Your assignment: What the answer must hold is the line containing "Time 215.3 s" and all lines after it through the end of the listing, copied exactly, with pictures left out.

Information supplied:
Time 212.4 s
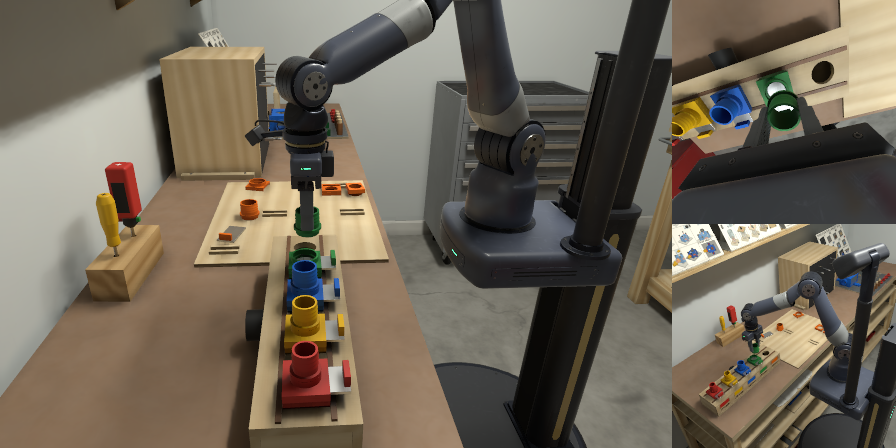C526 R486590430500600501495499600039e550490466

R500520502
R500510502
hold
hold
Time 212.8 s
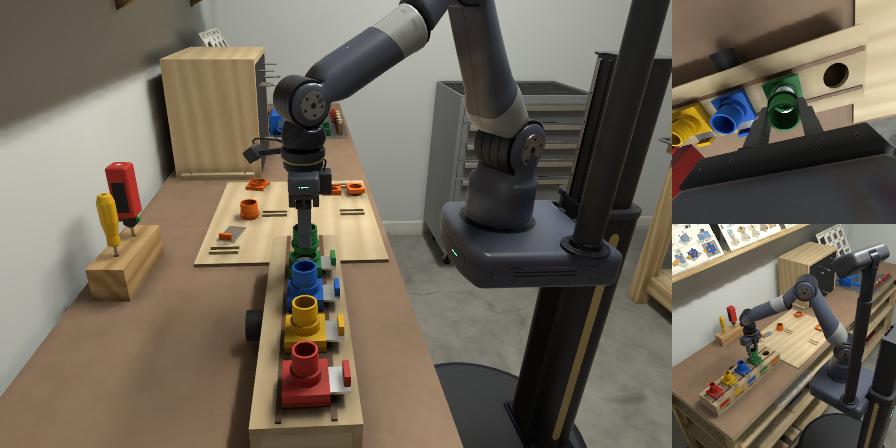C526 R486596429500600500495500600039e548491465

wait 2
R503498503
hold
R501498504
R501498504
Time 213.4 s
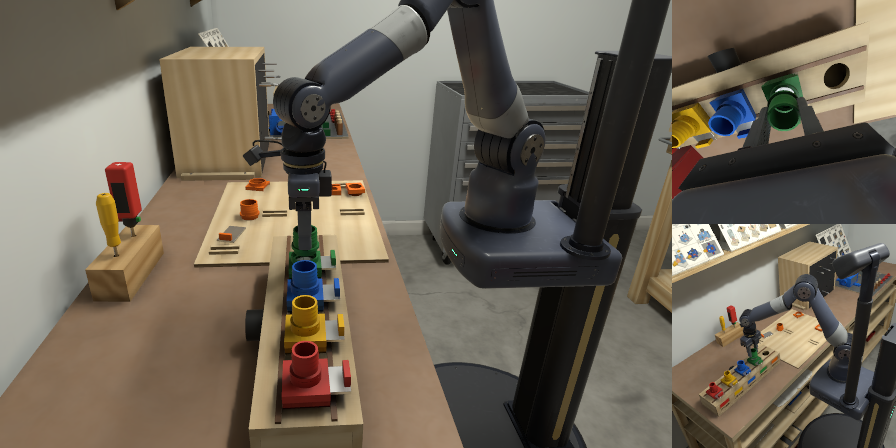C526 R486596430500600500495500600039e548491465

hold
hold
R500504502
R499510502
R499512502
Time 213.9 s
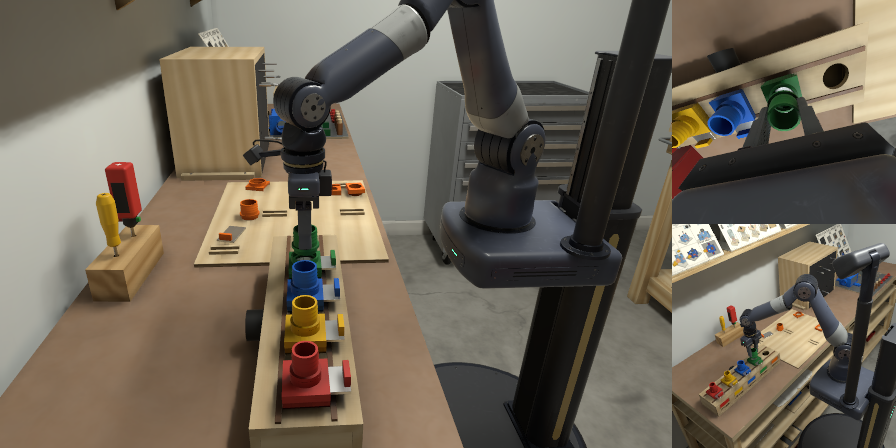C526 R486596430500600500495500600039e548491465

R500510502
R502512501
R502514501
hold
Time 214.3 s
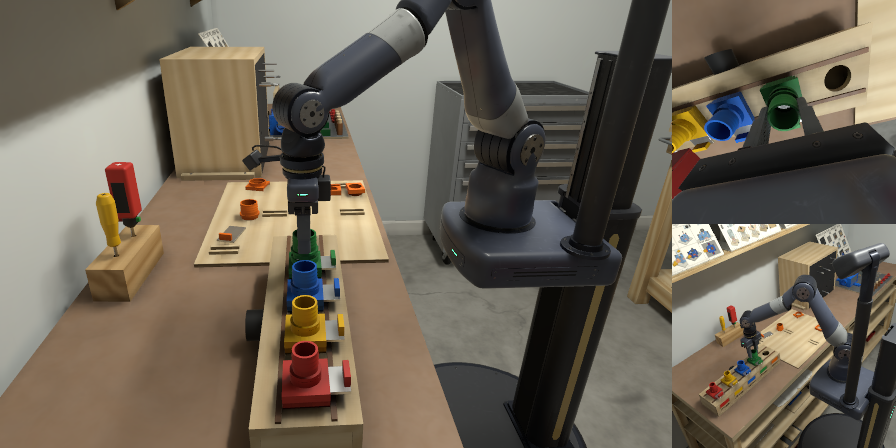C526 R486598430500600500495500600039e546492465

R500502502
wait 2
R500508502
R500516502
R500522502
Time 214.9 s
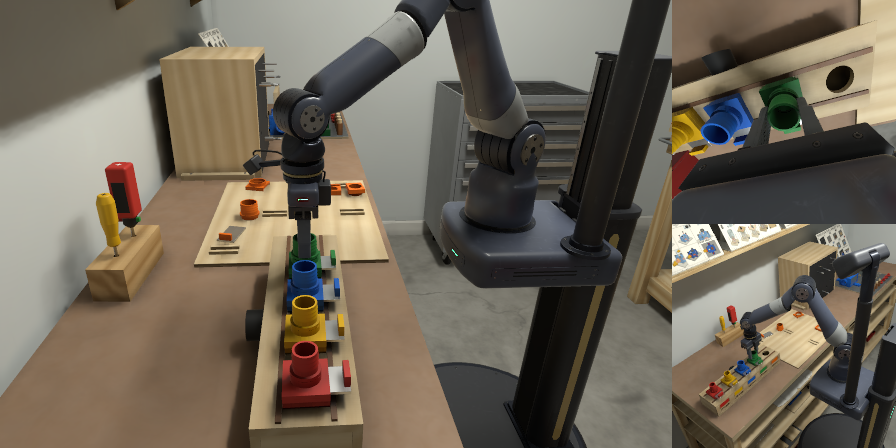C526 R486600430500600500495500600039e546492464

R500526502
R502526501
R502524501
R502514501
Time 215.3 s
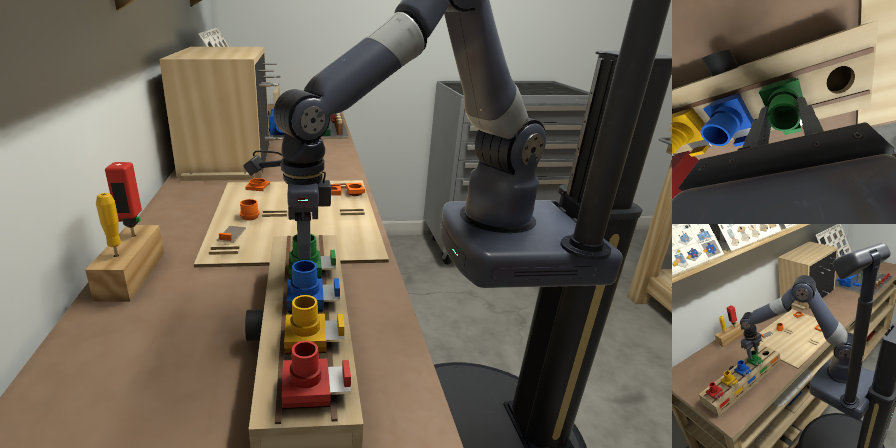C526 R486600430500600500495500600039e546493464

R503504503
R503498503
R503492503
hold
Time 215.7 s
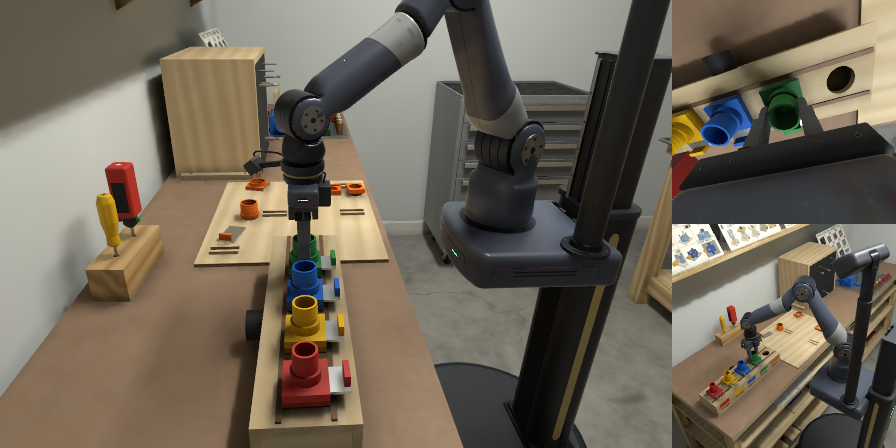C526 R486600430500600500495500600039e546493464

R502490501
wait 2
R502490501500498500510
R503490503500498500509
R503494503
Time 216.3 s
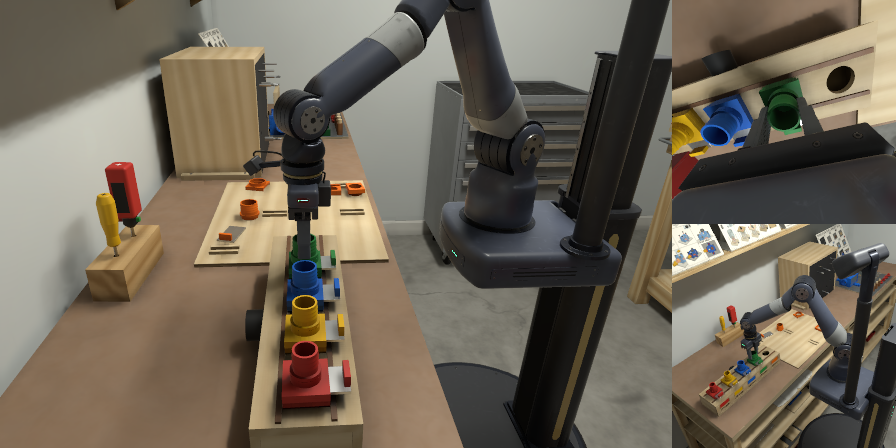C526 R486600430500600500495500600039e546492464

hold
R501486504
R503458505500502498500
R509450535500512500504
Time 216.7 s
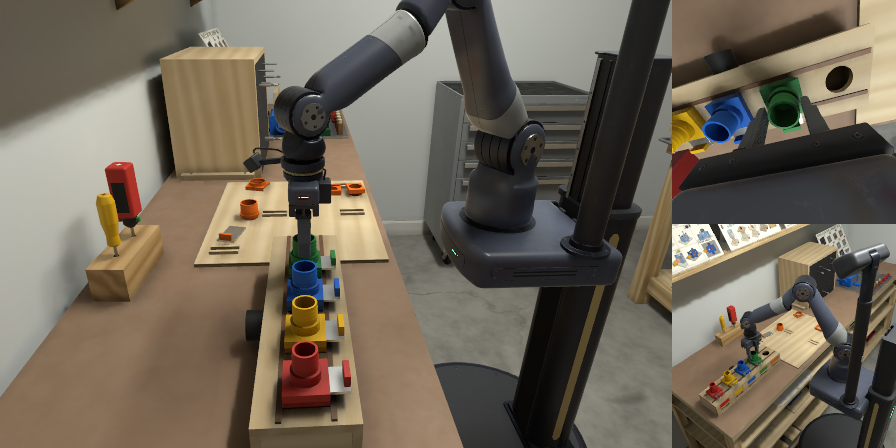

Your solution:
Time 215.3 s
C526 R486600430500600500495500600039e546493464

R503504503
R503498503
R503492503
hold
Time 215.7 s
C526 R486600430500600500495500600039e546493464

R502490501
wait 2
R502490501500498500510
R503490503500498500509
R503494503
Time 216.3 s
C526 R486600430500600500495500600039e546492464

hold
R501486504
R503458505500502498500
R509450535500512500504
Time 216.7 s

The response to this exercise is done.